Rubén Palomeque

Personal information
- Full name: Rubén Palomeque Juárez
- Date of birth: 12 September 1994 (age 31)
- Place of birth: Málaga, Spain
- Height: 1.77 m (5 ft 10 in)
- Position: Defender

Team information
- Current team: El Ejido
- Number: 6

Youth career
- Málaga
- 2012–2013: Bologna

Senior career*
- Years: Team / Apps / (Gls)
- 2013–2017: Bologna / 0 / (0)
- 2013–2014: → Como (loan) / 5 / (0)
- 2014: → Paganese (loan) / 12 / (0)
- 2014–2015: → Cremonese (loan) / 9 / (0)
- 2015–2016: → Paganese (loan / 9 / (1)
- 2016: → Lucchese (loan) / 7 / (0)
- 2016–2017: → Lupa Roma (loan) / 18 / (1)
- 2017–2018: Linares Deportivo
- 2018–2019: Cavese / 27 / (1)
- 2019–: El Ejido / 4 / (1)

= Rubén Palomeque (footballer) =

Spanish footballer

Rubén Palomeque Juárez (born 12 September 1994) is a Spanish footballer who plays for El Ejido.

==Biography==
Born in Málaga, Spain, Palomeque was signed by Italian Serie A club Bologna in July 2012. He was a player of the reserve team. On 3 August 2013 Palomeque was signed by Como in a temporary deal. On 8 January 2014 he was signed by Paganese in another loan.

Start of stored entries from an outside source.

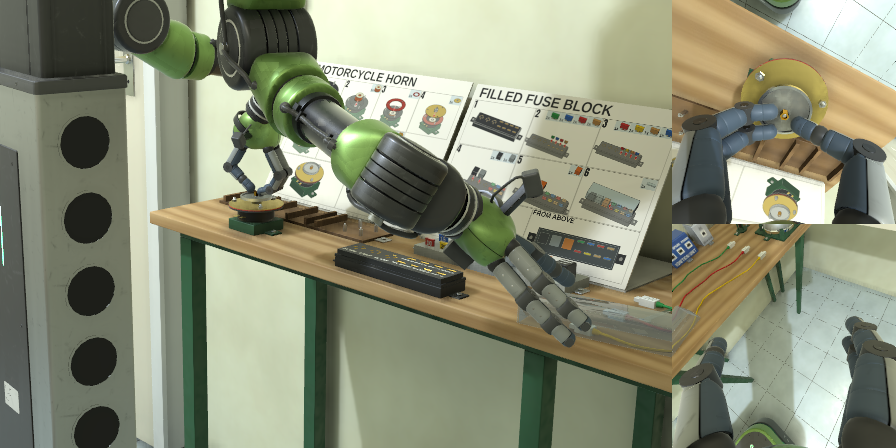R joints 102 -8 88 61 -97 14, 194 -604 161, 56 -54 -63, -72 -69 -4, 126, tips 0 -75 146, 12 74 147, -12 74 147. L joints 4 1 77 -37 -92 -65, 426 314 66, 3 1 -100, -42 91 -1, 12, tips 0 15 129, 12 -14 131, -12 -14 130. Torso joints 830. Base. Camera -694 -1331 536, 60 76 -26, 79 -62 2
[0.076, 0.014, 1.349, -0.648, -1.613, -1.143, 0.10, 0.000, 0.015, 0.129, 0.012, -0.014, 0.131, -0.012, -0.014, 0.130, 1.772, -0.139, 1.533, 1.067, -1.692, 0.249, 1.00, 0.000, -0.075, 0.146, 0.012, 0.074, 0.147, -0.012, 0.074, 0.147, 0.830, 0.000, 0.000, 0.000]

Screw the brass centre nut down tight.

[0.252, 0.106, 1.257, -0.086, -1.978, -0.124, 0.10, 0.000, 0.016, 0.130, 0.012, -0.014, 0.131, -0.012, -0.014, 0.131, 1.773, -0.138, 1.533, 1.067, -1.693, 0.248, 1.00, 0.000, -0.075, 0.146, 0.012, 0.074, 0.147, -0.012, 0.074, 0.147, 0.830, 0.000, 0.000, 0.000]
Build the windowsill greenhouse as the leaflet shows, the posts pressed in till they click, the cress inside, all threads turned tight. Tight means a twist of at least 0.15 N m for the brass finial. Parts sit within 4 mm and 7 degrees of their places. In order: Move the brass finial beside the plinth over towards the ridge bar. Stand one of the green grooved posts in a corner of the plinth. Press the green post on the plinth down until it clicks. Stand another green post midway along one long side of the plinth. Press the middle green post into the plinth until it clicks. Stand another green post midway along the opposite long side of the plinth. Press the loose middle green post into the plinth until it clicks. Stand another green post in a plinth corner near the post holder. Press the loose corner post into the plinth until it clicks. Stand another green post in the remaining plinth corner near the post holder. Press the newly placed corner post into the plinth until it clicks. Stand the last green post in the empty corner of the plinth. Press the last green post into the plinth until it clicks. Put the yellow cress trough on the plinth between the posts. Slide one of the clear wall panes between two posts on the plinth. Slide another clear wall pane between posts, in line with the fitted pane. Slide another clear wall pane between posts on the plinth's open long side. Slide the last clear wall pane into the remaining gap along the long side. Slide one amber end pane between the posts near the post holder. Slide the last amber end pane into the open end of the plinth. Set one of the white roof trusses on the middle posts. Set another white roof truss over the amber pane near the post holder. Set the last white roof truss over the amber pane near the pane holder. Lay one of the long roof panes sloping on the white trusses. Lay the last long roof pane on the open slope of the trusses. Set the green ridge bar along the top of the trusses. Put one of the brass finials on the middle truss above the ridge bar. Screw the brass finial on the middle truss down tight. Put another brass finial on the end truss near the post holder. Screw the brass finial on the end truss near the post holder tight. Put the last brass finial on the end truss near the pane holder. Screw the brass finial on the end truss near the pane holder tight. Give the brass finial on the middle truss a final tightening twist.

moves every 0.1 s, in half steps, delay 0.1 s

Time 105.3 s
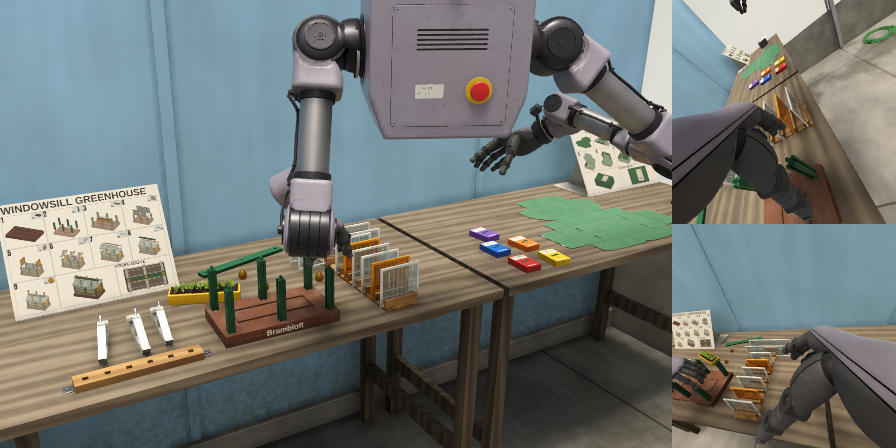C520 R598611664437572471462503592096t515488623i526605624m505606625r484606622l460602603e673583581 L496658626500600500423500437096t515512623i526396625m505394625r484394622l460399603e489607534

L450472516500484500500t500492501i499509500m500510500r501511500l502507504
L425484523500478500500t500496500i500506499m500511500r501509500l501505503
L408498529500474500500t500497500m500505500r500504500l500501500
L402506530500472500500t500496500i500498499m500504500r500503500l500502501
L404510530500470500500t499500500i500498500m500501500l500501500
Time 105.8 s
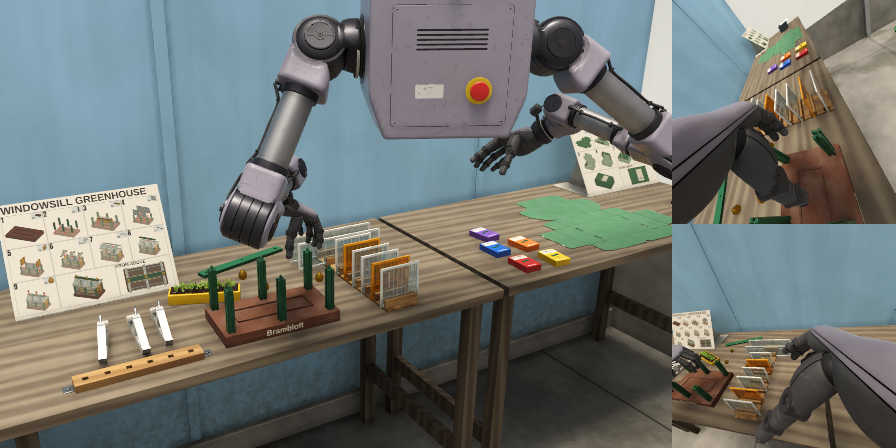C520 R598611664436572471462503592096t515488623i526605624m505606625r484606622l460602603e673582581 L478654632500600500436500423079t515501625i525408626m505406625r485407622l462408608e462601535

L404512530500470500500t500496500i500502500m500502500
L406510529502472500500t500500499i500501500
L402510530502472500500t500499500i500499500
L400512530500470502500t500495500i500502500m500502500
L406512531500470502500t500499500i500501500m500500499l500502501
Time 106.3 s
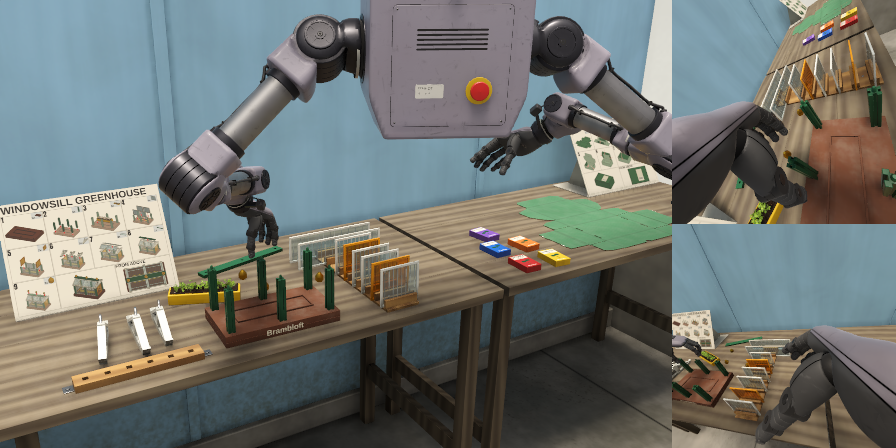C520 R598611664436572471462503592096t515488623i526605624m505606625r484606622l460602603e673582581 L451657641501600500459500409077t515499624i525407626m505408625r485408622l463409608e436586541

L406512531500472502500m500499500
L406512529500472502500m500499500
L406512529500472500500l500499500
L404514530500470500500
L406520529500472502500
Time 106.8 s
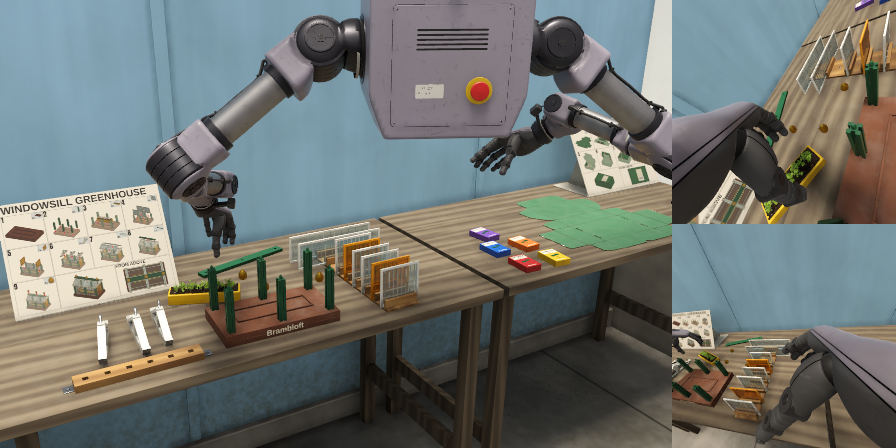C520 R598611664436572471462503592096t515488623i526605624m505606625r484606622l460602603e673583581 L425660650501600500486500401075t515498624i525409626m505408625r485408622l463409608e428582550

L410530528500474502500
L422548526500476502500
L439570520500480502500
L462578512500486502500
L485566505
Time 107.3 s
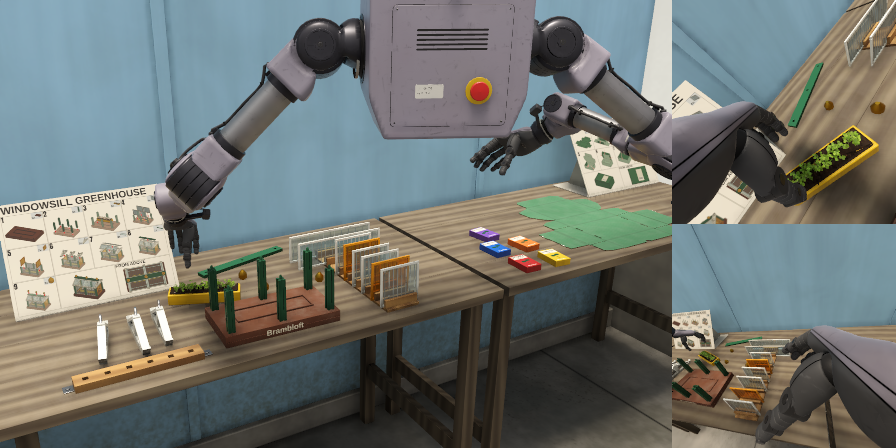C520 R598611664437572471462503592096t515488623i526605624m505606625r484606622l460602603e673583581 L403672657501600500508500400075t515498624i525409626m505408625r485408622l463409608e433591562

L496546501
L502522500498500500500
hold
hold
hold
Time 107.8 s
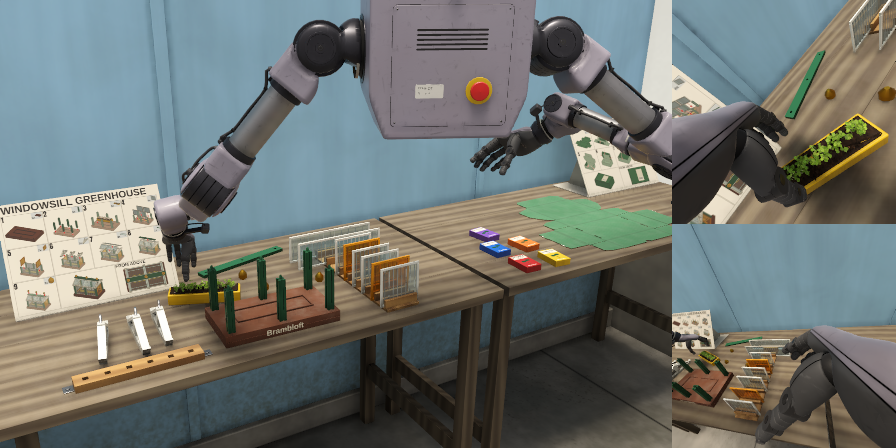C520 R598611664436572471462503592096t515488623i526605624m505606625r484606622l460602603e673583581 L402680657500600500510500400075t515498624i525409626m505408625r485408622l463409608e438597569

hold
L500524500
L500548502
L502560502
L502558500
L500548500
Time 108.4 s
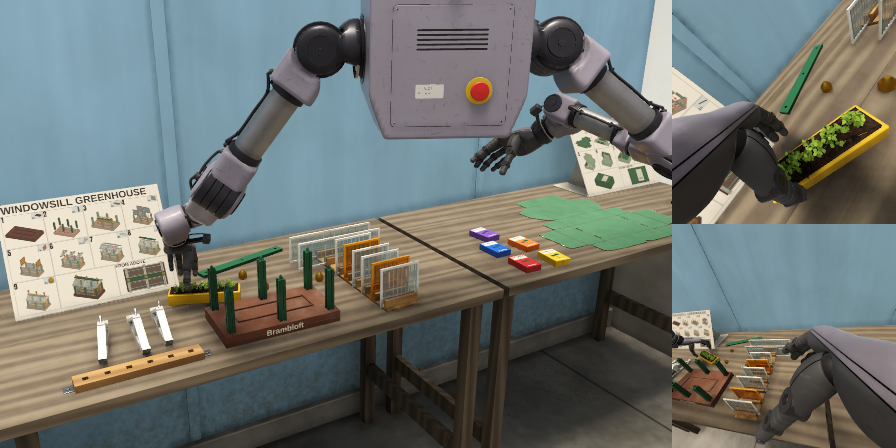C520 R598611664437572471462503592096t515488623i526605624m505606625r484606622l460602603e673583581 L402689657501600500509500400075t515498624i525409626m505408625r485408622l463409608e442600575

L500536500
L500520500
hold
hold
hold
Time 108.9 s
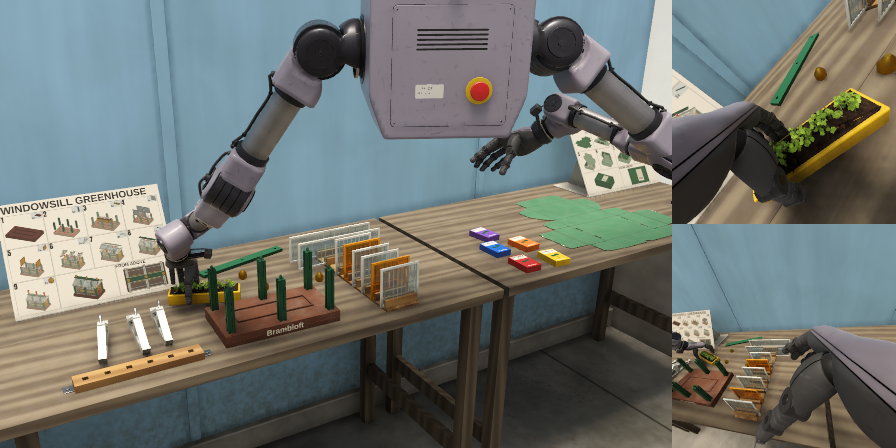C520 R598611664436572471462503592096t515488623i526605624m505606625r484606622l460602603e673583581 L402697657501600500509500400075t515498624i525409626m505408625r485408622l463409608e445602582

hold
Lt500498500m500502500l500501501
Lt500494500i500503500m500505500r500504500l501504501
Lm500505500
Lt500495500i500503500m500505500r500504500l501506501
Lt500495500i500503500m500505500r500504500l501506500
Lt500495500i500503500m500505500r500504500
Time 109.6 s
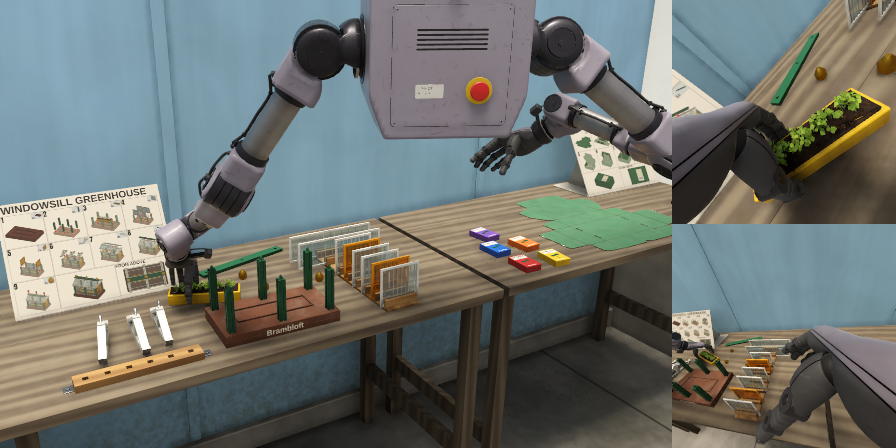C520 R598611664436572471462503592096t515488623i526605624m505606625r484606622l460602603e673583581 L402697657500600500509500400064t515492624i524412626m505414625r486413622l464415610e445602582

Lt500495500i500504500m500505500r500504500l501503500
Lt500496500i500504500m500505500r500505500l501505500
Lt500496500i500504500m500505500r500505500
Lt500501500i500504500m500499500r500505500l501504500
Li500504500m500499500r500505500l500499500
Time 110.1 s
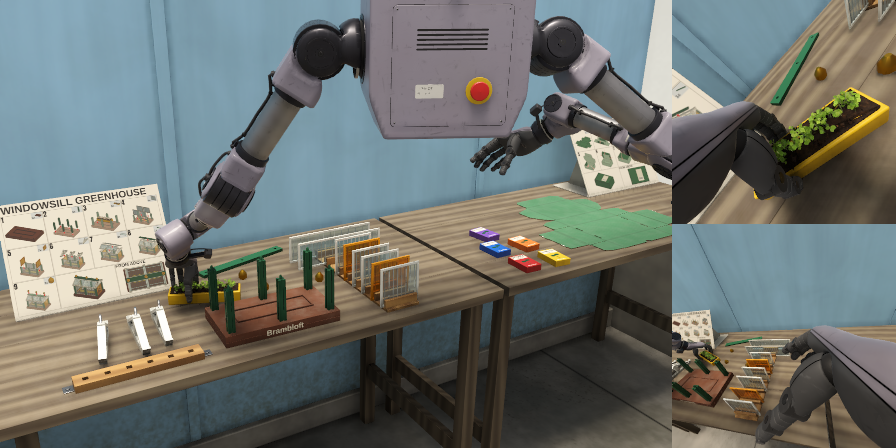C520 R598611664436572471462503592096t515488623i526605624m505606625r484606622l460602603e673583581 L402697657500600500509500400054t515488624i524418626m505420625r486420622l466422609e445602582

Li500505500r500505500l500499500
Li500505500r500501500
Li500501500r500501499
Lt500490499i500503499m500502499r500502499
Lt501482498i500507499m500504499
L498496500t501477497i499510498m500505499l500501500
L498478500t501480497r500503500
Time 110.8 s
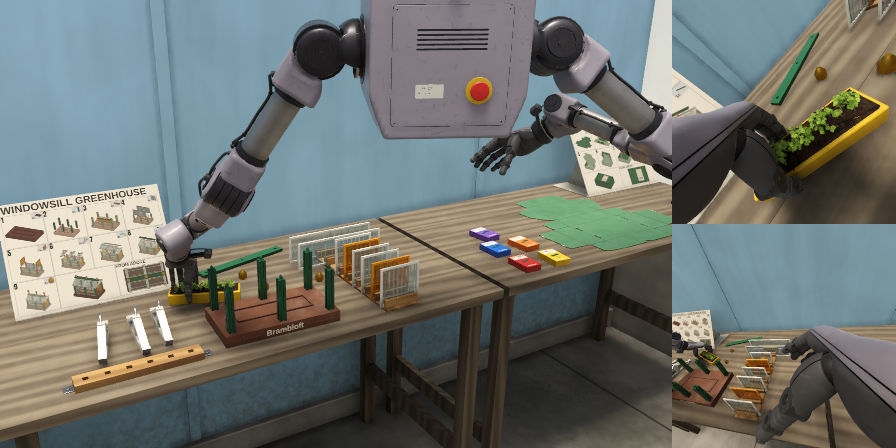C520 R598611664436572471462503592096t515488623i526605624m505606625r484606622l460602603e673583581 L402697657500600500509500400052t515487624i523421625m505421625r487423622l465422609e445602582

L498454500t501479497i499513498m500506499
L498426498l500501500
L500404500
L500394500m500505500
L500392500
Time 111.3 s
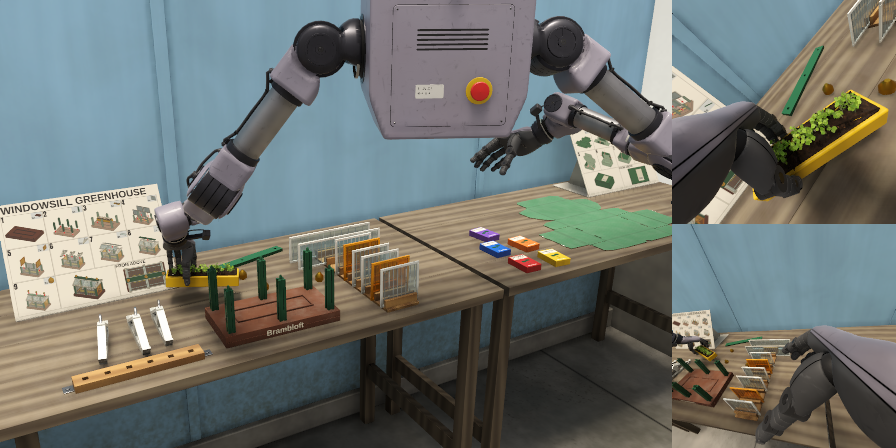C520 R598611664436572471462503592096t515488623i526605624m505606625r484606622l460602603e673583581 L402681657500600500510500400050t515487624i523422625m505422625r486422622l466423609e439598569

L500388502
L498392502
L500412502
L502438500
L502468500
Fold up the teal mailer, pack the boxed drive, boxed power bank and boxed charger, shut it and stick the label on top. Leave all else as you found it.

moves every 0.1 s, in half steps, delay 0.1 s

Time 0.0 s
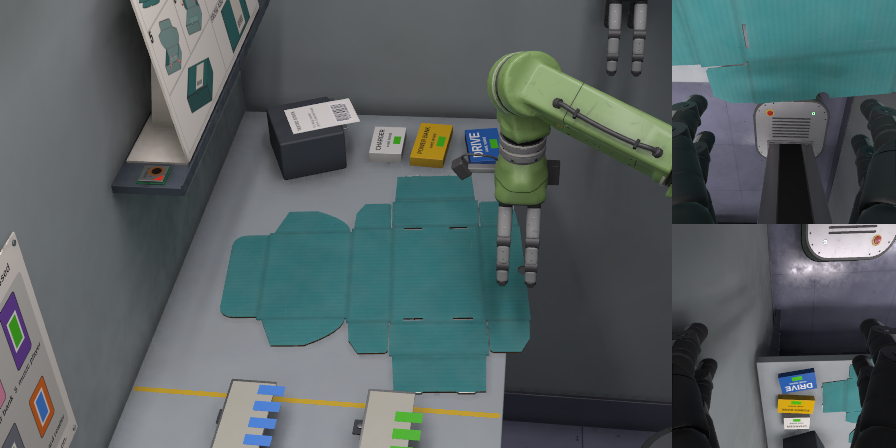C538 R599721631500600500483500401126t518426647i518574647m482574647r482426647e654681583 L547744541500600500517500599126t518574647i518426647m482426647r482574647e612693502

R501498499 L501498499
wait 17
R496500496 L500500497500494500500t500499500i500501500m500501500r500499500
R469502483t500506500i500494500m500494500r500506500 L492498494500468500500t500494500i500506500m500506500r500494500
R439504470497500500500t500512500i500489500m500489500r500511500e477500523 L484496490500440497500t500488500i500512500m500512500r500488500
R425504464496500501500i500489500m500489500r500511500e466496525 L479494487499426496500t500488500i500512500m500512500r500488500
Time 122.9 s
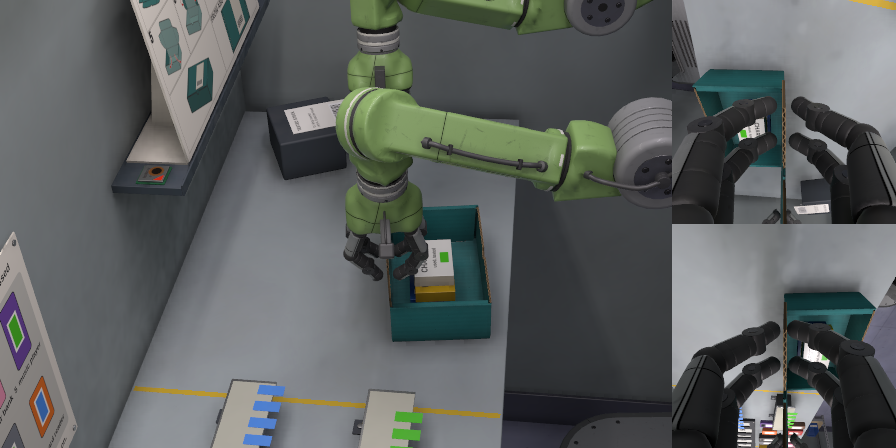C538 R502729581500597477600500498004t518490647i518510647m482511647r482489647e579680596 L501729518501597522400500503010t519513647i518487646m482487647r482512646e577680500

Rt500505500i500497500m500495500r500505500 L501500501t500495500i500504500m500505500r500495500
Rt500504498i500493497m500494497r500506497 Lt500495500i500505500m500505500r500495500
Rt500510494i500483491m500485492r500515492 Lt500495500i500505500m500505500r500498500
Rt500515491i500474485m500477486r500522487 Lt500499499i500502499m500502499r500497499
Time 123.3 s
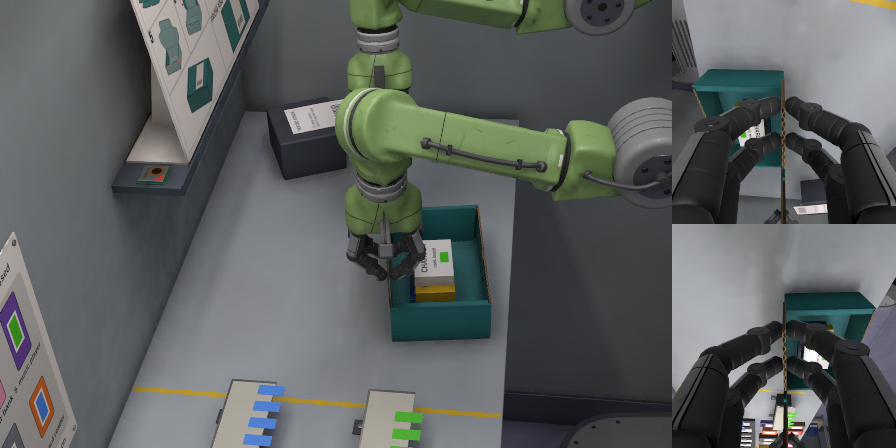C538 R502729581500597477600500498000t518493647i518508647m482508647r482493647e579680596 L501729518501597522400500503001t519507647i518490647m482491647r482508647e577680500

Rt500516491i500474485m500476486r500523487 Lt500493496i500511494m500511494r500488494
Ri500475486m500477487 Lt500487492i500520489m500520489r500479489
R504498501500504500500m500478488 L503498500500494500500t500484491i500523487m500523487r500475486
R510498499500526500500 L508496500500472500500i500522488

On 18 July 2014 Palomeque and Alessandro Marchi were signed by Cremonese in a temporary deal and definitive deal respectively.

On 31 August 2015 Palomeque was re-signed by Paganese in a temporary deal.

On 16 August 2016 he was signed by Lupa Roma F.C. on loan.

On 12 August 2018 he returned to Italy, signing with Cavese.